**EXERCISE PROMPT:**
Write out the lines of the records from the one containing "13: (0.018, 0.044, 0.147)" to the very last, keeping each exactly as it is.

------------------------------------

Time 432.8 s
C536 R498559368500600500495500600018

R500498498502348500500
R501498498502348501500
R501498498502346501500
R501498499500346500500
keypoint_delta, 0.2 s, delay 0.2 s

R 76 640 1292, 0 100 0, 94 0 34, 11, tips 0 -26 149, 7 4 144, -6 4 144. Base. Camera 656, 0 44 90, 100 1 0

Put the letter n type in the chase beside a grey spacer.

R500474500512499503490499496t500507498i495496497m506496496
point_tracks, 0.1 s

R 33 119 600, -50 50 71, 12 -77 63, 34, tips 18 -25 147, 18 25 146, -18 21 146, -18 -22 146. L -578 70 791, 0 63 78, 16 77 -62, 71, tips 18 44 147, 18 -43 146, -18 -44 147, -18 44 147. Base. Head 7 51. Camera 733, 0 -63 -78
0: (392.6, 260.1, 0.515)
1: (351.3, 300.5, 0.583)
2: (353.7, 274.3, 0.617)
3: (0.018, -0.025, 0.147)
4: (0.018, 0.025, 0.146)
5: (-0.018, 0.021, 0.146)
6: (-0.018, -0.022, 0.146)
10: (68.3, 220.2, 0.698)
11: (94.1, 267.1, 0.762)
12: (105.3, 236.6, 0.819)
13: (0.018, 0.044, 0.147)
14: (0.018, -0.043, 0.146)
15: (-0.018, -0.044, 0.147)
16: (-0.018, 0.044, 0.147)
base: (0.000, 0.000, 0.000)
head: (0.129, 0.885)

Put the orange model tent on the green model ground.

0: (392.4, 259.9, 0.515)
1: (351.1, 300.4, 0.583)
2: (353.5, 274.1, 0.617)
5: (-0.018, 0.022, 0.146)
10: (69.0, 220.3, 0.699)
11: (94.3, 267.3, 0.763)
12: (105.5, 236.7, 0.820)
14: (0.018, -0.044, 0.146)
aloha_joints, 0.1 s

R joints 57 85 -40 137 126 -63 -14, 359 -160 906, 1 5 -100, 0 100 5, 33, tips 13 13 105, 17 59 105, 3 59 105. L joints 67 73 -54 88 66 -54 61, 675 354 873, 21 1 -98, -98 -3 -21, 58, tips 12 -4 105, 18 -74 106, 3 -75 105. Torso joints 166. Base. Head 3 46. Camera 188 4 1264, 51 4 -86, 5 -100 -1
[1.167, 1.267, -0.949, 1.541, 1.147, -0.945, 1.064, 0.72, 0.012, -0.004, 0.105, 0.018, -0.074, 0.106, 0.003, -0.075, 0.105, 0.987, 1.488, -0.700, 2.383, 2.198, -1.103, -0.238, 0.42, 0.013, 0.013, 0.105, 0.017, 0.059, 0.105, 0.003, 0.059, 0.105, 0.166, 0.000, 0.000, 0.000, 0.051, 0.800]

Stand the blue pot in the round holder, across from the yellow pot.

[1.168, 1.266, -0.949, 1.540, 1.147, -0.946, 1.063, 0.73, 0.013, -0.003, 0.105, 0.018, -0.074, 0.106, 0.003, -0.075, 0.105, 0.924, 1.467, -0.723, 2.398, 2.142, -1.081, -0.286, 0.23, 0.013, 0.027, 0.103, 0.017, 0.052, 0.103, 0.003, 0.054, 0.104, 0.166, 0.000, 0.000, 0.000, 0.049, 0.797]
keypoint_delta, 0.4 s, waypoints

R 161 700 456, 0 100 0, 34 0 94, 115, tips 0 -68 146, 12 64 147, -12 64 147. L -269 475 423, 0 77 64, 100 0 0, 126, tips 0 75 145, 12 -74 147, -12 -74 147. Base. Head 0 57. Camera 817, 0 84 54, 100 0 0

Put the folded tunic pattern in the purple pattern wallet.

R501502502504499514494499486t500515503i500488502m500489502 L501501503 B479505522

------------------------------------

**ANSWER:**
13: (0.018, 0.044, 0.147)
14: (0.018, -0.043, 0.146)
15: (-0.018, -0.044, 0.147)
16: (-0.018, 0.044, 0.147)
base: (0.000, 0.000, 0.000)
head: (0.129, 0.885)

Put the orange model tent on the green model ground.

0: (392.4, 259.9, 0.515)
1: (351.1, 300.4, 0.583)
2: (353.5, 274.1, 0.617)
5: (-0.018, 0.022, 0.146)
10: (69.0, 220.3, 0.699)
11: (94.3, 267.3, 0.763)
12: (105.5, 236.7, 0.820)
14: (0.018, -0.044, 0.146)
aloha_joints, 0.1 s

R joints 57 85 -40 137 126 -63 -14, 359 -160 906, 1 5 -100, 0 100 5, 33, tips 13 13 105, 17 59 105, 3 59 105. L joints 67 73 -54 88 66 -54 61, 675 354 873, 21 1 -98, -98 -3 -21, 58, tips 12 -4 105, 18 -74 106, 3 -75 105. Torso joints 166. Base. Head 3 46. Camera 188 4 1264, 51 4 -86, 5 -100 -1
[1.167, 1.267, -0.949, 1.541, 1.147, -0.945, 1.064, 0.72, 0.012, -0.004, 0.105, 0.018, -0.074, 0.106, 0.003, -0.075, 0.105, 0.987, 1.488, -0.700, 2.383, 2.198, -1.103, -0.238, 0.42, 0.013, 0.013, 0.105, 0.017, 0.059, 0.105, 0.003, 0.059, 0.105, 0.166, 0.000, 0.000, 0.000, 0.051, 0.800]

Stand the blue pot in the round holder, across from the yellow pot.

[1.168, 1.266, -0.949, 1.540, 1.147, -0.946, 1.063, 0.73, 0.013, -0.003, 0.105, 0.018, -0.074, 0.106, 0.003, -0.075, 0.105, 0.924, 1.467, -0.723, 2.398, 2.142, -1.081, -0.286, 0.23, 0.013, 0.027, 0.103, 0.017, 0.052, 0.103, 0.003, 0.054, 0.104, 0.166, 0.000, 0.000, 0.000, 0.049, 0.797]
keypoint_delta, 0.4 s, waypoints

R 161 700 456, 0 100 0, 34 0 94, 115, tips 0 -68 146, 12 64 147, -12 64 147. L -269 475 423, 0 77 64, 100 0 0, 126, tips 0 75 145, 12 -74 147, -12 -74 147. Base. Head 0 57. Camera 817, 0 84 54, 100 0 0

Put the folded tunic pattern in the purple pattern wallet.

R501502502504499514494499486t500515503i500488502m500489502 L501501503 B479505522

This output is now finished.